The case for next-generation network (NGN) femtocells is every bit as strong as it is for today’s 3G networks. Our research found that femtocells provide the best possible LTE and WiMAX user experience and improve the operator business case for the new networks while also offering alternative rollout models and supporting new services. One radio study concluded that femtocells allowed users to consistently receive data rates that were much closer to the LTE/WiMAX headline than those connected to macrocells.
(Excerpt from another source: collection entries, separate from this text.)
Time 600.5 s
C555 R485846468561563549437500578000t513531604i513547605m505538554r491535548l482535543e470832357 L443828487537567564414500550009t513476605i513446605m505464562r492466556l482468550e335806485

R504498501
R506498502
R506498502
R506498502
Femtocells enable this performance by providing a household or enterprise with a whole cell’s capacity rather than sharing capacity with a much larger number of people. They also eliminate the in-building penetration issues associated with the use of high frequencies for mobile broadband. On the financial side, the business case for LTE or WiMAX actually improves with femtocells due to their offload capabilities.
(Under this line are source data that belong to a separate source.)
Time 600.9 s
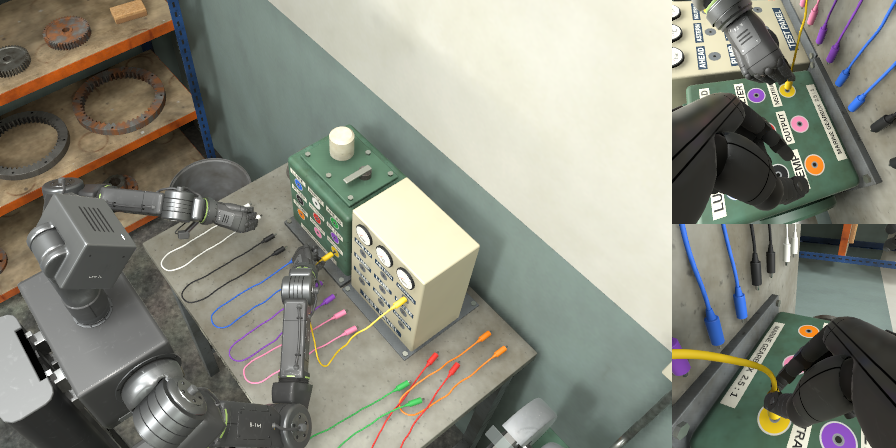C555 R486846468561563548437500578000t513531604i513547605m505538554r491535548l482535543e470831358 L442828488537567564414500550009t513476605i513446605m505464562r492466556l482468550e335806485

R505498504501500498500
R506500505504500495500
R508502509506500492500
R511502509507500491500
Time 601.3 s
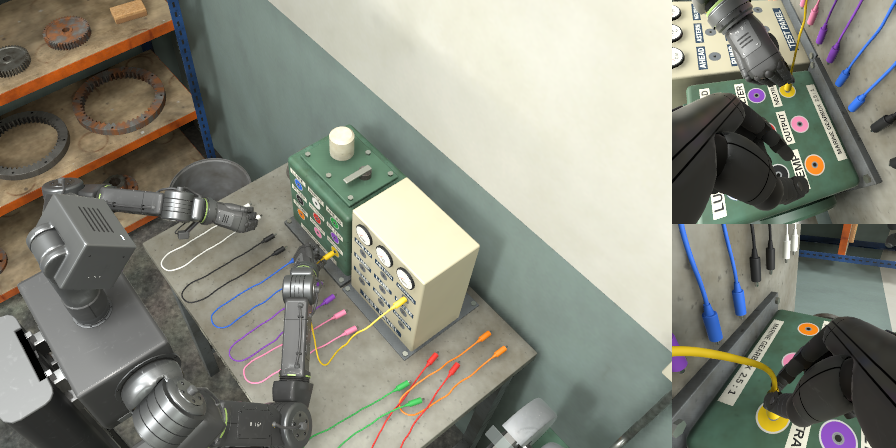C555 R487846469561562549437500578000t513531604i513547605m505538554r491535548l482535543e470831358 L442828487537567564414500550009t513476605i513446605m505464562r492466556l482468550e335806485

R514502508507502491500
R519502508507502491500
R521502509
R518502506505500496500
NGN and 3G femtocells are also moving beyond the home. In response to demand from operators, the vendor community has already developed femtocells for the enterprise and is busy working on outdoor designs. Outdoor models can supply coverage in rural areas and capacity in dense urban locations. It is additionally easy to see how such models could have a dramatic impact in developing markets when paired with satellite backhaul.

In metropolitan areas where mobile broadband is rocketing, the impact of femtocells could be revolutionary. New macro basestations can take two years to deploy, whereas femtocells can be deployed in a fraction of the time. This is crucial when, for example, a new Starbucks store opens and its customers, browsing the Internet on their handsets or laptops, immediately suck the capacity out of a macro cell. In this instance, femtocells serve as the cellular equivalent of a rapid response team.
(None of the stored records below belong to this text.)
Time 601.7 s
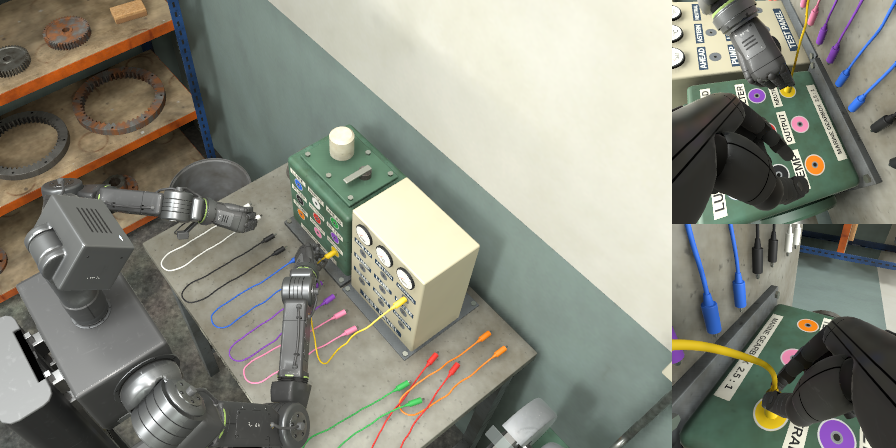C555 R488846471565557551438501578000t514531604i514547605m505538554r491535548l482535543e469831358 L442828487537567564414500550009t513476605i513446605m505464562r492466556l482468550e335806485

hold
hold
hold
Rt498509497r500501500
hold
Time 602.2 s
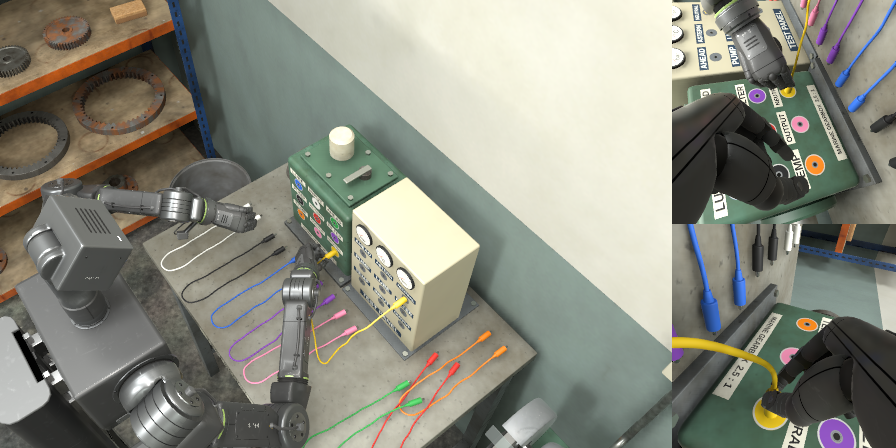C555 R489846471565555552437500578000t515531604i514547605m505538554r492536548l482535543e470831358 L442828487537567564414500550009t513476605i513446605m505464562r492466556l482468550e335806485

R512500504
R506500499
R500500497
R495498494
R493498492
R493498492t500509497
North American and Asian operators are also leading the calls for the development of new femtocell services that leverage the presence of the mobile device in the home or enterprise zone and use it to trigger different events. For instance, when consumers enter the home, their phone can automatically receive personalized reminders from family members, upload photos from their mobile device directly to their home network PC and/or digital picture frame, or download their favorite TV shows and podcasts.

While femtocells once looked like a radical technology, they increasingly now resemble the logical progression in mobile networks. The history of cellular has involved increasing spectrum reuse by installing greater numbers of cells. The size of the jump provided by femtocells may be larger than we’re used to, but it continues the basic trend. As the technology starts to bring cell coverage to areas never previously thought possible and adds a new dimension to mobile capacity and applications, the question isn’t why you would deploy femtocells, it’s why you wouldn’t.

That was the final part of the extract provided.